I wanted to make sure we talk about how culture wars are playing out in schools because first they came for the books, but now they're coming for the theater department.
I saw an article in the Washington Post on Tuesday about the trend of schools canceling student shows with LGBTQ characters.
Let me give you some examples.
This January, a school district in Ohio canceled a high school performance of the 25th annual Putnam County Spelling Bee over objections to profanity, a song about erections, the portrayal of Jesus, and the fact that one character has two gay fathers.

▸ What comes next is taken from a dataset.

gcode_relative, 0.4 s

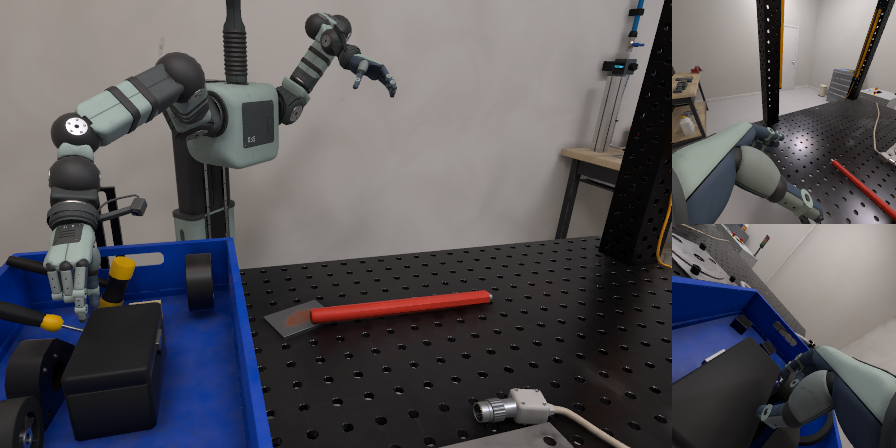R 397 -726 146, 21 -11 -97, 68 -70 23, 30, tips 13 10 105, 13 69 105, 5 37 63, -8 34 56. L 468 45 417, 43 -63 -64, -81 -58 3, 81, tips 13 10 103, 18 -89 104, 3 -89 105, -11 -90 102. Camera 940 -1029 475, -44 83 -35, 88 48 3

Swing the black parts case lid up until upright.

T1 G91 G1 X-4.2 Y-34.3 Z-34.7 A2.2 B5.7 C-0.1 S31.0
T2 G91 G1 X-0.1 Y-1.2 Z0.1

That's almost the exact description of an episode of Pivot, except with gay mothers instead.
The district later agreed to allow a lightly edited version of the musical.
The musical director of the show actually got help on those edits from a volunteer, from volunteer Rachel Sheinkin, the woman who won a Tony for writing the play.
I can't believe an update school board got a Tony-winning artist to defend her work.
Another example, a school district in Texas canceled elementary school field trips to see the musical James and the Giant Peach.
In one case, one parent complained to school board members because actors were playing roles that are both male and female, which is very common.
Again, this feels like an episode of Pivot.
She felt it was the same as a drag performance.
One mom ruined the entire school trip.
An example I find personally egregious, well, I find them all egregious.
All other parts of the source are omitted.